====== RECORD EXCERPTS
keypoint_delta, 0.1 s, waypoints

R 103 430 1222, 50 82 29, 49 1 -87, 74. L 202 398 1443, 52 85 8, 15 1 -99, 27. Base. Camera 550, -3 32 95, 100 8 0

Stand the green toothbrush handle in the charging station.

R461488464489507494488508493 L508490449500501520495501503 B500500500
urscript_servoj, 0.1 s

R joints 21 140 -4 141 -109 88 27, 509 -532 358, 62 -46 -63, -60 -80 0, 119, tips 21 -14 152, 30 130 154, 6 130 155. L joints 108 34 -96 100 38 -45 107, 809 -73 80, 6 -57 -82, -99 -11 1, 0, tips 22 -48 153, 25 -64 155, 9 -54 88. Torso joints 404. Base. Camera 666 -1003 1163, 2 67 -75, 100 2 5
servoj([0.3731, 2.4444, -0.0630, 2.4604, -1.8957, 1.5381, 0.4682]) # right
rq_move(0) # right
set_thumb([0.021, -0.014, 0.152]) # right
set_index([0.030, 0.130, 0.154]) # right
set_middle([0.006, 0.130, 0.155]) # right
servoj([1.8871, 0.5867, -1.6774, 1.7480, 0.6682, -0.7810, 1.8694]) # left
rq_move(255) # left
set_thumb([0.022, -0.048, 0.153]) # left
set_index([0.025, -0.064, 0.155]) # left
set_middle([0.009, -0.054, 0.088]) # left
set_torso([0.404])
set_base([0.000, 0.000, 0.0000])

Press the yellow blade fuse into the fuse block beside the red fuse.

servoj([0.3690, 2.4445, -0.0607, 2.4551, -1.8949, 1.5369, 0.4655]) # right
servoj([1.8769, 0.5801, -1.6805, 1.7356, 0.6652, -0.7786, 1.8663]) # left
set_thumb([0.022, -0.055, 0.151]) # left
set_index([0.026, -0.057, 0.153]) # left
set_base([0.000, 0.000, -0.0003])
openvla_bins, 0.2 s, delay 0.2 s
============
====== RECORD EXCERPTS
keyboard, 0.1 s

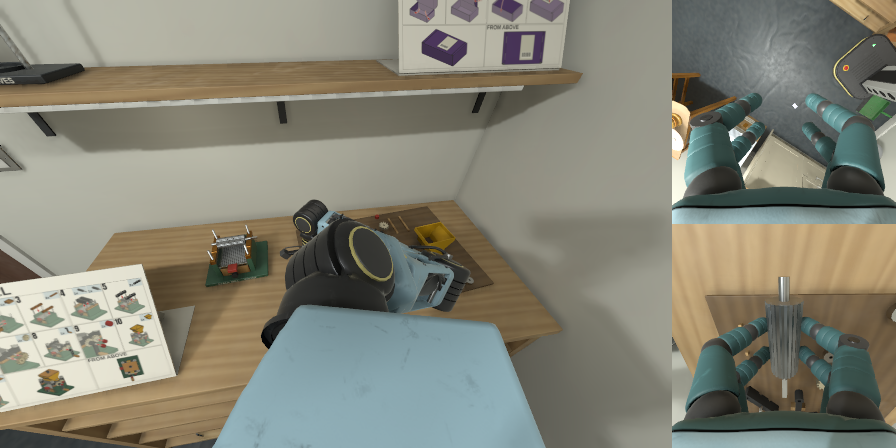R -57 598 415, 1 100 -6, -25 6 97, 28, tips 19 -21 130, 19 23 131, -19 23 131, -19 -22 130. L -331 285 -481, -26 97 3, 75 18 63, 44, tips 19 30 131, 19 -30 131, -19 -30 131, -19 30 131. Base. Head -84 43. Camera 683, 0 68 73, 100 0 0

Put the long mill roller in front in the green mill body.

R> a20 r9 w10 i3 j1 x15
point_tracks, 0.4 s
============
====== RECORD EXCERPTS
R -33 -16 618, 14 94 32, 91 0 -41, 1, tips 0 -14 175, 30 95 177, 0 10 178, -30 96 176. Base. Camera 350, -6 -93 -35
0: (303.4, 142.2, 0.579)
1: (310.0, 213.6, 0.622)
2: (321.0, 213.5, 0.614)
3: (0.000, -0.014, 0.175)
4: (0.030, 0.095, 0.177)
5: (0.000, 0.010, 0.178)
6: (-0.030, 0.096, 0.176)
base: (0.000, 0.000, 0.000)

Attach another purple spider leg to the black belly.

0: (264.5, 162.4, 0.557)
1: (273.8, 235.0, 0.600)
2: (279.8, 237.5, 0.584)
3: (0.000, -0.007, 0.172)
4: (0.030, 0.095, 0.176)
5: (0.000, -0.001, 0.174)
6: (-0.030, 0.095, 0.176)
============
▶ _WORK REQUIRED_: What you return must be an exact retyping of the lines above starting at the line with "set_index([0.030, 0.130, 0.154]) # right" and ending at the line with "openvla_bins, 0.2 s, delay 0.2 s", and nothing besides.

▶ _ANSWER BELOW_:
set_index([0.030, 0.130, 0.154]) # right
set_middle([0.006, 0.130, 0.155]) # right
servoj([1.8871, 0.5867, -1.6774, 1.7480, 0.6682, -0.7810, 1.8694]) # left
rq_move(255) # left
set_thumb([0.022, -0.048, 0.153]) # left
set_index([0.025, -0.064, 0.155]) # left
set_middle([0.009, -0.054, 0.088]) # left
set_torso([0.404])
set_base([0.000, 0.000, 0.0000])

Press the yellow blade fuse into the fuse block beside the red fuse.

servoj([0.3690, 2.4445, -0.0607, 2.4551, -1.8949, 1.5369, 0.4655]) # right
servoj([1.8769, 0.5801, -1.6805, 1.7356, 0.6652, -0.7786, 1.8663]) # left
set_thumb([0.022, -0.055, 0.151]) # left
set_index([0.026, -0.057, 0.153]) # left
set_base([0.000, 0.000, -0.0003])
openvla_bins, 0.2 s, delay 0.2 s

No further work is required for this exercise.